Most approaches described so far rely on some form of meta-information: user's listening or purchasing behavior, statistics about artists and genres in music collections, user defined tags etc. Another option is to actually analyse the audio content trying to model what is important for the perceived similarity between songs: instrumentation, tempo, rhythm, melody, harmony, etc. While many research prototypes of recommendation systems that use content-based audio similarity have been described in the literature [e.g. Pampalk, 2001;, Neumayer et al., 2005; Lamere and Eck, 2007; Knees et al., 2007; to name just a few], very little has been reported about successful adoption of such approaches- without combination with other methods- to real-life scenarios. Content based recommendation is used to some extent by a number of music companies like Mufin, echonest or BMAT amongst others. An exhaustive view on Music Recommendation systems can be found at [Celma, 2010].

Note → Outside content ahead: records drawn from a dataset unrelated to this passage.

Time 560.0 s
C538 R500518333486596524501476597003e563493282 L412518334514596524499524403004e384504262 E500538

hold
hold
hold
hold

In a landscape where the music industry is facing difficult times with income from physical sales shrinking, the music rights revenues are increasing worldwide. According to CisacPortal the author’s society royalty collections were 7.5€ billion in 2010 (climbing a 5,5% year-on-year) and [IFPI, 2012] announced that the global performance rights reached the 905 US$ millions in 2011 (an increase of 4,9% from the previous year). These positive numbers are due to the increase of the number of media paying royalties and an improvement of the collecting methods of these societies. Hence, it is important to address the needs of the music rights business; i.e. the process of paying the owners of these rights (authors, performers, labels…) for the usage of the music they have created and performed (licensing FAQ).

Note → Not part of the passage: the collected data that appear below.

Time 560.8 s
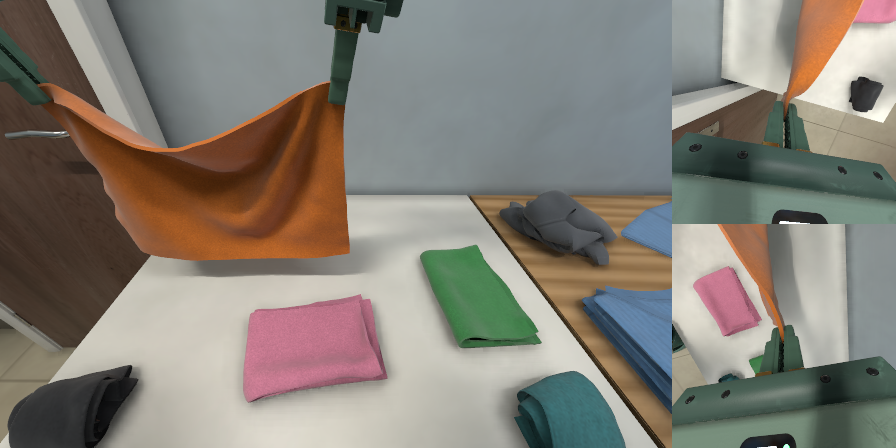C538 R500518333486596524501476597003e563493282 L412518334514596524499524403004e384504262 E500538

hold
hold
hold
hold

The rights organisations get most of their revenue not only from television, radio stations and those industries whose services are based on music, like clubs or venues, but also from a lot of other companies and associations from shops or dentists to school plays, basically anyone who aims at using somebody else’s music creation (paying royalties). In recent years, the music rights revenues coming from the digital world have also grown in importance. All this rights money is collected through the royalty collection societies, which are divided in three kinds depending on the rights they represent: Authors, Performance and Master. Most of authors’ societies worldwide are associated with the CISAC while the master societies are associated with the IFPI. The societies collect music rights and distribute them among their associates. At this point, a lot of controversy arises due to the different processes they use for such distribution and questions are raised about how to make this process as fair as possible (more).
Ideally, every right owner should be paid for the use of their music but in practice it is difficult and expensive to control all the media and all potential venues where music could eventually be used. The solutions that have been found vary depending on the country, the society and the type of source. Some years ago, the societies used to distribute based on the results of the top selling charts which created huge inequalities between artists. Later some other systems and technologies appeared:
- Cue sheets: Media companies are obliged to fill cue sheets, the list of music broadcast, explaining their use. However, this tends to be inaccurate because, while generating the cue sheets represents lots of work, media companies don’t benefit from the accuracy of those.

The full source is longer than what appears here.